Speakers representing insurance industry groups and the Centers for Medicare and Medicaid delivered that message here Monday at a Medicare and Medicaid conference sponsored by America’s Health Insurance Plans, Washington.

“Plan sponsors have a lot of responsibility in terms of the training and education of brokers and agents,” Janet Trautwein, chief executive officer of the National Association of Health Underwriters, Arlington, Va., said at the conference, during a panel discussion on Medicare Part D prescription drug plan sales practices.

Sponsors must ensure that producers are certified to sell Part D plans, and that they stay in compliance with CMS rules and regulations, Trautwein said.

Trautwein argued, however, that fears that agents will try to increase their compensation by moving clients from plan to plan are exaggerated.

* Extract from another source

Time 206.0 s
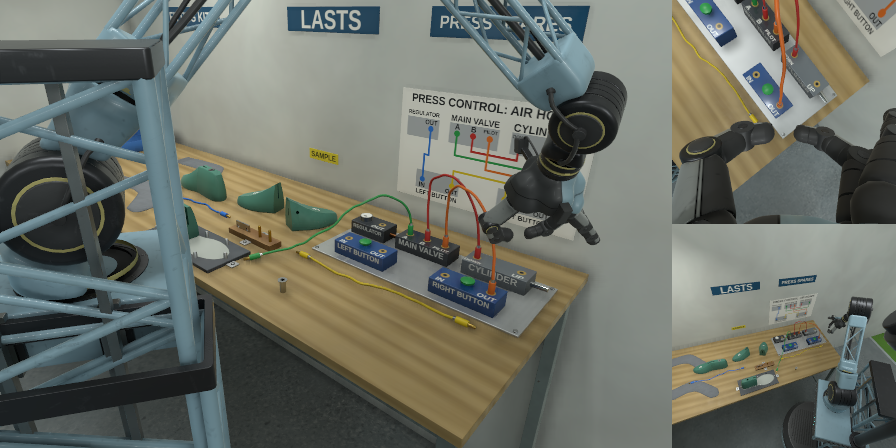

“Agents make money off a large bulk of clients by enrolling them in a plan and keeping them over a long term,” Trautwein said.

An agent who constantly tries to shift clients “would not be successful in their business,” Trautwein said.

But Trautwein said Part D plan sponsors should keep close tabs on the agents and brokers selling their products.

Trautwein recommended that carriers speak directly with plan members, monitor agents’ phone calls and, in some cases, go on “ride alongs” with producers.

Melvin Sanders, head of Part D marketing at CMS, suggested that carriers check state insurance department Web sites for reports about agents who have recently lost their license.

Carriers owe it to themselves to ensure that their agents comply with CMS marketing rules, because it is their product that ultimately will be judged by the consumer, Sanders said.

The producers “are the people that are going out there with your name on their bag,’ Sanders said. “You want to make sure you have the right people out there.”